A technical limitation of this study is that the relatively large size of the VOIs limited the ability to choose VOIs with either purely WM or GM. This was primarily due to SNR considerations, in particular at very high b values, which are important for the characterization of metabolite subdiffusion. It is expected that future studies which combine stronger gradients (allowing shorter echo times and a lower signal loss due to T2 relaxation) together with the use of parallel transmit will allow smaller VOIs to be investigated, reducing the effects of partial volumes in WM and GM. Previous DWS studies in animals (Marchadour et al. 2012; Najac et al. 2014; Palombo et al. 2016) have not tried to distinguish between differences WM and GM, mostly due to limitations in spatial resolution given the size of the brain structures in smaller animals. Therefore, DWS studies in humans at 7 T offer a unique opportunity to study cytomorphology in the human brain with high specificity and future studies performed with state-of-the-art hardware and pulse sequences have the potential to further elucidate the findings presented in the current work. Subsequently, these techniques in this study could be further adapted for clinical relevance in 3 T systems as there is precedence that reproducible and optimized DWS studies can be practically performed on both 7 and 3 T systems (Wood et al. 2015).
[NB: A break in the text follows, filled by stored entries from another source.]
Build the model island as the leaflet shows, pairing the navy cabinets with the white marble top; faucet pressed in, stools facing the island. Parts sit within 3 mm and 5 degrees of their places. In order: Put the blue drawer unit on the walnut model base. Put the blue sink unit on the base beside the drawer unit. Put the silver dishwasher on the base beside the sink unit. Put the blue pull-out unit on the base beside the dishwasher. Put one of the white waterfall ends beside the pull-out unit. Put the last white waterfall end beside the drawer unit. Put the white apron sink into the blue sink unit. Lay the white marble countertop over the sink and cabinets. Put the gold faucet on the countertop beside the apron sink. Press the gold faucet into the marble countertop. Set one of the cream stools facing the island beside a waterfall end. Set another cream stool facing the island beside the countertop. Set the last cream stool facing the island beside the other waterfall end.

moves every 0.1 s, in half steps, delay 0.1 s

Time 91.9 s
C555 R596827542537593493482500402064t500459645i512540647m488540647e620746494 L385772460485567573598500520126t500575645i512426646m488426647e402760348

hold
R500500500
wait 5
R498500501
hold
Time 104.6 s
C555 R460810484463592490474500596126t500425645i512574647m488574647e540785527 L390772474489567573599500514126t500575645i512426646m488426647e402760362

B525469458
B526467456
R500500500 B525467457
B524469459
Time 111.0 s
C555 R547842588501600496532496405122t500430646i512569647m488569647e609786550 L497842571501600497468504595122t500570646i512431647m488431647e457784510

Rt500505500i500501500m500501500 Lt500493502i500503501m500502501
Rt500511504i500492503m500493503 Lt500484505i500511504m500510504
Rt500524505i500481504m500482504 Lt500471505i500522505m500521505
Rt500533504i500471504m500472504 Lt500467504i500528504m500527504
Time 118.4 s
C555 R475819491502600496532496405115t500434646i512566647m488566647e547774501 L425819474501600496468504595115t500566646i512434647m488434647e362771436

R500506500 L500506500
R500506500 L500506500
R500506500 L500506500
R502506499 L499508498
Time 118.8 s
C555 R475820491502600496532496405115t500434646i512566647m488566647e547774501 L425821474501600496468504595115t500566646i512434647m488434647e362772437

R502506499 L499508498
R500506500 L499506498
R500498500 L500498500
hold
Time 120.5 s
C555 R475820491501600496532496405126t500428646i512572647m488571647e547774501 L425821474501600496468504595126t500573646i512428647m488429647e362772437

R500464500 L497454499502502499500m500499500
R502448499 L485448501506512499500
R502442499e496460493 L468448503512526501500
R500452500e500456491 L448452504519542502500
Finally, it should be noted that estimates of the subdiffusion index, α, can be converted to a kurtosis value through the mathematical relationship derived in (Ingo et al. 2015), however, the traditional method of estimating kurtosis using a fit to the Taylor series expansion (Jensen et al. 2005) is not applicable for these high b data as the Taylor series model is only stable and monotonic for a limited range of diffusion weightings (see (Ingo et al. 2015) for treatment).

Conclusions

Previous studies using optical imaging have shown that individually traced particles follow power law anomalous subdiffusive dynamics in the presence of intracellular biological environments (Banks and Fradin 2005; Ghosh et al. 2015; Weiss et al. 2004). In this study, using non-invasive DWS in the healthy in vivo human brain, it has been shown that within the intracellular environment encapsulated by neuronal and glial compartments, entire distributions of molecules also undergo displacement in a manner that is consistent with power law anomalous subdiffusion. The unprecedented in vivo measurements in this study enable further insight into WM and GM microstructure, both from an intracellular and extracellular perspective, by providing new evidence of anomalous subdiffusive dynamics in bulk tissue microstructure. This emerging technique not only has the potential to further understand the healthy human brain, but also to better characterize neuropathophysiological processes, ranging from inflammation to glioma classification (Ercan et al. 2016; Sui et al. 2016).